Is the lifetime of a reference extended?

Question

I'd like to pass a reference into a function. This code does not work, as I'd expect:

struct A {
};

void foo(A& a) {
    // do something with a
}

int main(int, char**) {
    foo(A());
}

I get the compile error

invalid initialization of non-const reference of type A& from an rvalue of type A

But when I just add the method A& ref() to A like below and call it before passing it along, it seems I can use a. When debugging, the A object is destroyed after foo() is called:

struct A {
    A& ref() {
        return *this;
    }
};

void foo(A& a) {
    // do something with a
}

int main(int, char**) {
    foo(A().ref());
}

Is this valid code according to the standard? Does calling ref() magically extend the lifetime of the object until foo() returns?

Answer 1

Your code is perfectly valid.

In this line

foo(A().ref());

The instance of a temporary A lives until the end of the statement (;).

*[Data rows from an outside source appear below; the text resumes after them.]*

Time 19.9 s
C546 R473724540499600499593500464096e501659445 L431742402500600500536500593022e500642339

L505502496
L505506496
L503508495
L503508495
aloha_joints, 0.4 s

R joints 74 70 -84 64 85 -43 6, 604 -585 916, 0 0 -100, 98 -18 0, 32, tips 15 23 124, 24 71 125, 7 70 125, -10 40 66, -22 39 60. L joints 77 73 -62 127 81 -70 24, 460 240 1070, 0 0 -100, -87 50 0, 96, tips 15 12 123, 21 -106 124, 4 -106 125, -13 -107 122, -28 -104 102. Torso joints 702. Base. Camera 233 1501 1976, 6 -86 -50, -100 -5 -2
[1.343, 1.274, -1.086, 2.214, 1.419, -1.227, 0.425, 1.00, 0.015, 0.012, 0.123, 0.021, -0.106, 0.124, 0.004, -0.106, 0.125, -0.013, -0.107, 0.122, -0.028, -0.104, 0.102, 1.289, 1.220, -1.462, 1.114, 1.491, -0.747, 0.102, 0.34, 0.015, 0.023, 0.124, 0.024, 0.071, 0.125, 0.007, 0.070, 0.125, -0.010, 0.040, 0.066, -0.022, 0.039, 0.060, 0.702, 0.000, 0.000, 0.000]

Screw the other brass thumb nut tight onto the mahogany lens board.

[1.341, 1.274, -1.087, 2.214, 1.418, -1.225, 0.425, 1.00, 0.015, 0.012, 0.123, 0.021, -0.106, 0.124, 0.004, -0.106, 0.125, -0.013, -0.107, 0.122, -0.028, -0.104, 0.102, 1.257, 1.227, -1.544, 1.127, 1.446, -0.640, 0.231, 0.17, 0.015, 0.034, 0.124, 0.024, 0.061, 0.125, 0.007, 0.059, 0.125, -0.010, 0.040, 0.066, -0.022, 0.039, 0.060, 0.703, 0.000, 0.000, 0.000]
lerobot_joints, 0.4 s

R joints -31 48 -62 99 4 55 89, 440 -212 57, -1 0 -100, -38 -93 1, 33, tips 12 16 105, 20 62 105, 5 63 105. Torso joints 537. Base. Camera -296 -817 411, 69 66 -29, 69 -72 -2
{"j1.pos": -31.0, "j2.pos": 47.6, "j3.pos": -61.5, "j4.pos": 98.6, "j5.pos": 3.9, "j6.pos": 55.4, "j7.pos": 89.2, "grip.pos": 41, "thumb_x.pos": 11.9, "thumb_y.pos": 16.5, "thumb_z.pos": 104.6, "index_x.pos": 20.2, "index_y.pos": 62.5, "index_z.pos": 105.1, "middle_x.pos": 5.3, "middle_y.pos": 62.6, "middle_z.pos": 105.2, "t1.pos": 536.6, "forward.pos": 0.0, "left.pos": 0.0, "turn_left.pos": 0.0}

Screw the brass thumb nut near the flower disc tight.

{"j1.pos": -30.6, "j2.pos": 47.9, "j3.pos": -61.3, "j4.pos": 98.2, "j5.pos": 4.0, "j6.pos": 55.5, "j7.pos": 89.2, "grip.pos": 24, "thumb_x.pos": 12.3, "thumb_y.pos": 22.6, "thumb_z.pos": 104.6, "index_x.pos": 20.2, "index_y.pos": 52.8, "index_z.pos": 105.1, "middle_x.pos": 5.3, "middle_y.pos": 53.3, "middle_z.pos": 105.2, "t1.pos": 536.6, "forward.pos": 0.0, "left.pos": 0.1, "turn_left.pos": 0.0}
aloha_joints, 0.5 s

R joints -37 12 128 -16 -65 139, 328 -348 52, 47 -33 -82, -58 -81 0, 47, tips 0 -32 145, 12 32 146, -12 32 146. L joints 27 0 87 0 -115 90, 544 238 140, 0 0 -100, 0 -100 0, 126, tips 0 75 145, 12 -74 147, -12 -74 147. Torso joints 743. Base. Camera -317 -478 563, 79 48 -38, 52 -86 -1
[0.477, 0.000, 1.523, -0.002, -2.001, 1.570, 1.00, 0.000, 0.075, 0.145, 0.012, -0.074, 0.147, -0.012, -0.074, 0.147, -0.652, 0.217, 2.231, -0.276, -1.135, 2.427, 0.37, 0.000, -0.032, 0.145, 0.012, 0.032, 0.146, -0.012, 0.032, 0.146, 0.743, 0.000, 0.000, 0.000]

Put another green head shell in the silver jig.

That's why it's safe to pass A& returned from ref() to foo (as long as foo doesn't store it).

ref() by itself does not extend any lifetime, but it helps by returning an lvalue reference.

What happens in the case of foo(A()); ? Here the temporary is passed as an rvalue. And in C++ an rvalue does not bind to non-const lvalue references (even in C++11, an rvalue reference does not bind to non-const lvalue references).

From this Visual C++ blog article about rvalue references:

... C++ doesn't want you to accidentally modify temporaries, but directly calling a non-const member function on a modifiable rvalue is explicit, so it's allowed ...